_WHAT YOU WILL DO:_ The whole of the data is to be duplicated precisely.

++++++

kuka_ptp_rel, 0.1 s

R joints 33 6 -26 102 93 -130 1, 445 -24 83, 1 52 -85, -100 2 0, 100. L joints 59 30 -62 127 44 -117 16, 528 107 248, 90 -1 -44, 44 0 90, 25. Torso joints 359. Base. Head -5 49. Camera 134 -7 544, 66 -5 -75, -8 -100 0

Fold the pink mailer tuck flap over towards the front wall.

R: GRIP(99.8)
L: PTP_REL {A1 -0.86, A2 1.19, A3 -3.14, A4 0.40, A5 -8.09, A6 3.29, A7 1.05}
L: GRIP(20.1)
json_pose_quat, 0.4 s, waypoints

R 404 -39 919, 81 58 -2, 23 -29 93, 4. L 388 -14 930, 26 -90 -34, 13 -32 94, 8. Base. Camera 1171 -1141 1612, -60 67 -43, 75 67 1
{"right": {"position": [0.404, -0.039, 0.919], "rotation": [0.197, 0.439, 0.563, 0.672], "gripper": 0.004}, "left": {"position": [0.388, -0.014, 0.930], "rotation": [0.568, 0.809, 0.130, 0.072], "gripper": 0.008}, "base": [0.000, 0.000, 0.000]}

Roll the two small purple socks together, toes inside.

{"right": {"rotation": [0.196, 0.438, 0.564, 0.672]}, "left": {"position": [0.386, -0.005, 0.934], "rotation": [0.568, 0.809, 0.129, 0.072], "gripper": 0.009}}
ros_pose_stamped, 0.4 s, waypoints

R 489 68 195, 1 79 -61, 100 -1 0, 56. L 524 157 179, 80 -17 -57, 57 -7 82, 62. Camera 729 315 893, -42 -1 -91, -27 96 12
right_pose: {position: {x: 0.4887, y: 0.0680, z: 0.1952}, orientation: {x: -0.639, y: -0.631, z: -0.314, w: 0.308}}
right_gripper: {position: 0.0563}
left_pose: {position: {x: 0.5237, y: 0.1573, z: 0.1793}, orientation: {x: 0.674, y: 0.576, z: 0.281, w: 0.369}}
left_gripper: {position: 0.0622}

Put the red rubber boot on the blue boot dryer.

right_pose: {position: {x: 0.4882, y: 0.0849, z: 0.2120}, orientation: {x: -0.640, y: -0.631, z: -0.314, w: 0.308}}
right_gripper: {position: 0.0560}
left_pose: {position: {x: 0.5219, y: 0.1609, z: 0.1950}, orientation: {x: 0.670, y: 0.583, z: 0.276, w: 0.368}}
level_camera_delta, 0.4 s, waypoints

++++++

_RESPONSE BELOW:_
kuka_ptp_rel, 0.1 s

R joints 33 6 -26 102 93 -130 1, 445 -24 83, 1 52 -85, -100 2 0, 100. L joints 59 30 -62 127 44 -117 16, 528 107 248, 90 -1 -44, 44 0 90, 25. Torso joints 359. Base. Head -5 49. Camera 134 -7 544, 66 -5 -75, -8 -100 0

Fold the pink mailer tuck flap over towards the front wall.

R: GRIP(99.8)
L: PTP_REL {A1 -0.86, A2 1.19, A3 -3.14, A4 0.40, A5 -8.09, A6 3.29, A7 1.05}
L: GRIP(20.1)
json_pose_quat, 0.4 s, waypoints

R 404 -39 919, 81 58 -2, 23 -29 93, 4. L 388 -14 930, 26 -90 -34, 13 -32 94, 8. Base. Camera 1171 -1141 1612, -60 67 -43, 75 67 1
{"right": {"position": [0.404, -0.039, 0.919], "rotation": [0.197, 0.439, 0.563, 0.672], "gripper": 0.004}, "left": {"position": [0.388, -0.014, 0.930], "rotation": [0.568, 0.809, 0.130, 0.072], "gripper": 0.008}, "base": [0.000, 0.000, 0.000]}

Roll the two small purple socks together, toes inside.

{"right": {"rotation": [0.196, 0.438, 0.564, 0.672]}, "left": {"position": [0.386, -0.005, 0.934], "rotation": [0.568, 0.809, 0.129, 0.072], "gripper": 0.009}}
ros_pose_stamped, 0.4 s, waypoints

R 489 68 195, 1 79 -61, 100 -1 0, 56. L 524 157 179, 80 -17 -57, 57 -7 82, 62. Camera 729 315 893, -42 -1 -91, -27 96 12
right_pose: {position: {x: 0.4887, y: 0.0680, z: 0.1952}, orientation: {x: -0.639, y: -0.631, z: -0.314, w: 0.308}}
right_gripper: {position: 0.0563}
left_pose: {position: {x: 0.5237, y: 0.1573, z: 0.1793}, orientation: {x: 0.674, y: 0.576, z: 0.281, w: 0.369}}
left_gripper: {position: 0.0622}

Put the red rubber boot on the blue boot dryer.

right_pose: {position: {x: 0.4882, y: 0.0849, z: 0.2120}, orientation: {x: -0.640, y: -0.631, z: -0.314, w: 0.308}}
right_gripper: {position: 0.0560}
left_pose: {position: {x: 0.5219, y: 0.1609, z: 0.1950}, orientation: {x: 0.670, y: 0.583, z: 0.276, w: 0.368}}
level_camera_delta, 0.4 s, waypoints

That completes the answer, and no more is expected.